CN 1288933 disclosed regenerator sloped tube catalyzer cooling technologies, this method is exactly that a cooling water jecket directly is set outside regenerator sloped tube, lowers the regenerated catalyst temperature of entering riser reactor through water coolant.Though this method has obtained good effect on pilot plant, dry gas and coke yield are significantly descended, bring very big difficulty in industrial practice, for the control of temperature of reaction, that is to say that this method seems simply, it is bigger to put into practice difficulty.
The FDFCC-III Technology that CN 1710029 is disclosed; This technology is developed by Luoyang Petrochemical engineering corporation; FDFCC-III process using double lifting leg is also set up petrol sediment bulb and secondary separation column; Simultaneously that the part relative temperature is lower gasoline rising pipe reclaimable catalyst is introduced raw oil riser tube catalyzer and is promoted mixing tank in advance, mixes the back with the high temperature regeneration agent and gets into the raw oil riser tube, has so both reduced the finish contact temperature of raw oil riser tube; Made full use of the remaining activity of gasoline rising pipe reclaimable catalyst again; Improve the agent-oil ratio and the product selectivity of raw oil riser catalytic cracking, reduce dry gas and coke yield, improve propene yield and propylene selectivity.Though this technology weak point is that gasoline spent agent remaining activity is higher, compares with regenerated catalyst or a certain distance is arranged.
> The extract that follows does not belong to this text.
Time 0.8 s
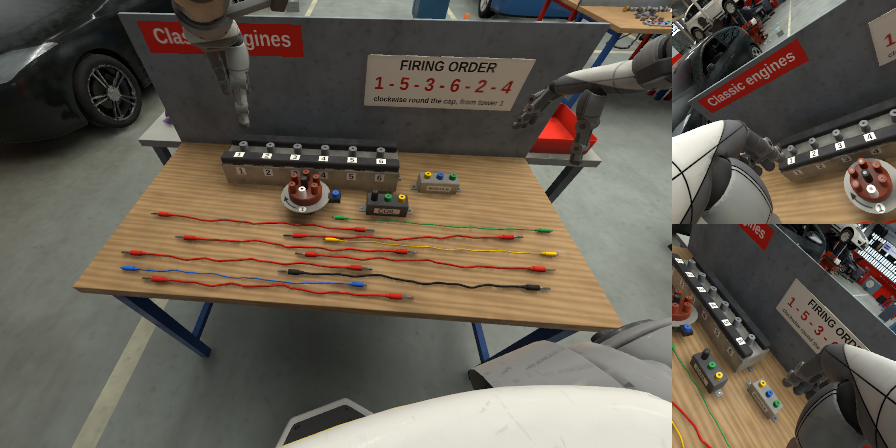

" oil Refining Technologies and engineering " the 12nd phase in 2008 discloses the novel multi-region control heavy oil MZCC of the association catalytic cracking technology that China University Of Petroleum Beijing proposes; The MZCC technology promotes that with the heat that mixes of regenerator the cracking of hydro carbons macromole, minimizing dry gas and coke are the technology basis to optimize heavy oil, has proposed the strong back-mixing of charging, the propelling of reaction advection, the ultrafast separation of product and chemical steam stripped subregion Collaborative Control new concept.This technology is intended a newly-increased root regeneration inclined tube and air-lift unit pipe, and on this newly-increased regenerator sloped tube, catalyst cooler is set, and cooled catalyzer mixes with the thermocatalyst that former regenerator sloped tube comes; The regenerator and the raw material that mix the back lesser temps carry out contact reacts; This technology can reduce the finish mixing temperature, and the rising agent oil ratio is improved product and distributed; But should show complicated slightly by technology regenerator cooling measure, it is more to set up equipment.
Summary of the invention
The present invention is in order to reduce CCU dry gas and coke yield, to improve total liquid and receive, reducing the SO in content of olefin in gasoline and the catalysis flue gas simultaneously
XA kind of new catalyst cracking method that discharges and provide.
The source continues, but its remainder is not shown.